Un imponente edificio lleno de ventanas sin movimiento en su interior anticipa un vacío espiritual y social que experimentarás pronto. Caminas a través de un ostentoso vestíbulo, parecido al de un aeropuerto o algún costoso edificio en Reforma. Llegas al patio donde puedes ver las nubes y una enorme losa de cemento cubierta de caóticas huellas que se desplazan de un lado a otro, se detienen de repente y luego retoman su curso. El vacío se presenta claramente, sus huellas son evidentes. Sabes dónde estás, lo que sucedió aquí y lo que ocurrió incluso antes. Las ruinas junto a edificios modernos crean un contraste, pero todo cobra sentido en la entropía mexicana.
Un breve recorrido por lugares de poder te recuerda el poder del lenguaje como entidad dominante y creadora de cultura, con la inmovilidad característica de los significados respaldados en la palabra escrita. Recuerdas las falsedades de las clases de historia. Recuerdas (o más precisamente, imaginas) todo el conocimiento perdido reducido a unos pocos códices. Avanzas recordando la colonización, los caciques y la resistencia bacteriana a los antibióticos. "Todas las medicinas provienen de las plantas, pero las embotellan y las venden; las compramos por pereza", resuenan las palabras de tu abuela en tu mente.
Observas dibujos en blanco y negro de flores y plantas medicinales, lees sobre sus usos. Te preguntas si alguna de ellas podría ayudarte.
Un oscuro cuarto espera visitantes para engullirlos con su negrura. Alguien entra al cuarto. La segunda manifestación del vacío. Presente.
Subes unas escaleras y hay mucha luz. Ya sabes lo que vas a ver, ya conoces lo que ocurrió.

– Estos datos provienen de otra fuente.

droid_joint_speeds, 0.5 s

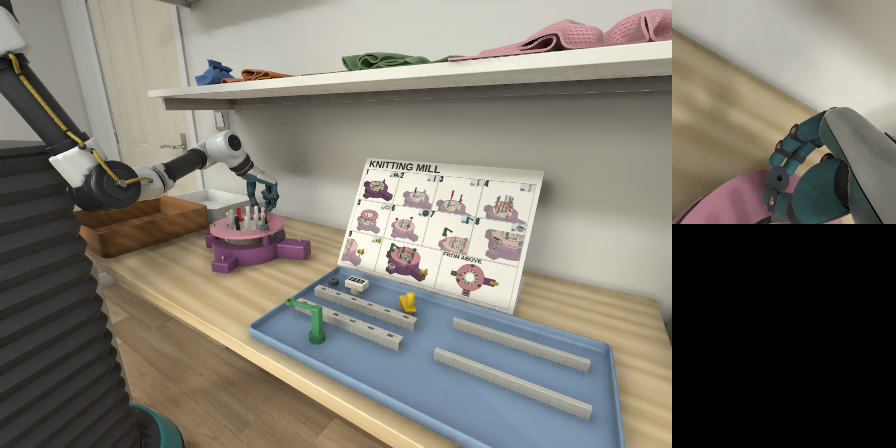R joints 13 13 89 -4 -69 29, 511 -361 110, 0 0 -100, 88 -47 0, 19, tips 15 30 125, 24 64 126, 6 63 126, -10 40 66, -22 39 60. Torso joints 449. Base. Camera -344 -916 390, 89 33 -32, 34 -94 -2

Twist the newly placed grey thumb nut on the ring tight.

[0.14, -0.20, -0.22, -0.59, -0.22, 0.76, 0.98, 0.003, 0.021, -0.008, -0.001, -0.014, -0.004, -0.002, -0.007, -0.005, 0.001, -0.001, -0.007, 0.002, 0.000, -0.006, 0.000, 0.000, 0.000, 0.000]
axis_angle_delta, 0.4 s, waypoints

Recuerdas la historia de tu tío Jorge, jugando al fútbol en unas canchas cuando escuchó disparos y corrió a su casa. Tu tía niega esa historia y la muerte le arrebató a tu tío el derecho a replicar. Poco a poco e inexorablemente, una avalancha de fotos, relatos, videos, música e ilustraciones penetra tus retinas y se filtra cáusticamente por tus nervios oculares hasta calar en tu mente. Te imaginas en huelga en la universidad o el CCH y que un misil destroza la puerta. Te ves sin ropa, con militares mirándote, tus amigos muertos, el olor a pólvora y sangre. Visualizas el rostro del asesino mayor. Ves los labios que decretaron la muerte. Sostiene una pistola. Una nueve milímetros. Apunta con regocijo. Es una foto. Por suerte. La violencia no deja de aumentar. Sientes ese muro de lámina, la réplica de lo que alguna vez estuvo en CU. Recuerdas la carrera que estudiaste, a Maquiavelo, a Pol Pot y a Mao Zedong. Sientes desprecio por el control que los medios de comunicación ejercen sobre las masas y los individuos. Te preguntas una vez más si elegiste la carrera correcta.

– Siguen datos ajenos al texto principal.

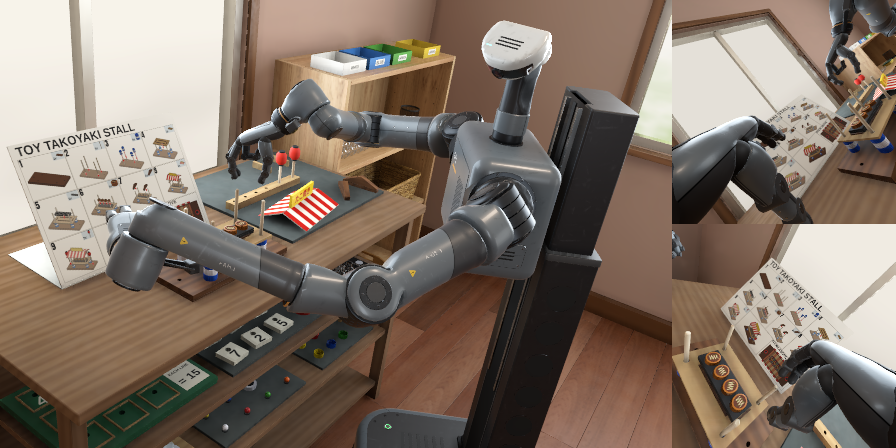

La canción perfecta se presenta en el momento perfecto: "Five to one", grita Jim Morrison, "Ellos tienen las armas, nosotros tenemos los números". La espiral se vuelve más aguda y el descenso más veloz. A continuación, se abre el vacío, por tercera y última vez.

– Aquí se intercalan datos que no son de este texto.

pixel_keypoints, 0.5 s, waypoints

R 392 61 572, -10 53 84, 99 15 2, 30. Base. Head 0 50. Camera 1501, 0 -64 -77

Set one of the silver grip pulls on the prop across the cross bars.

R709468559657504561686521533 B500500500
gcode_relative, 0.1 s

Una serie de fotos en blanco y negro penetran en tu psique, cada una más horrible que la anterior. Recuerdas imágenes de la Segunda Guerra Mundial, los campos de concentración, Kim Phúc huyendo del napalm. Te das cuenta de que tu vida pende de un hilo de incertidumbre; en cualquier momento, algún gobierno o entidad privada podría considerarte una molestia innecesaria. Una caja de balas de 9 milímetros, el mismo calibre que la pistola que Ordaz tiene en la foto, cuesta 500 pesos e incluye 50 piezas. Te das cuenta de que tu vida vale 10 pesos.
Su cabeza.
Mira su cabeza.
Mira su cabeza y atrévete a afirmar la existencia del Estado de Derecho.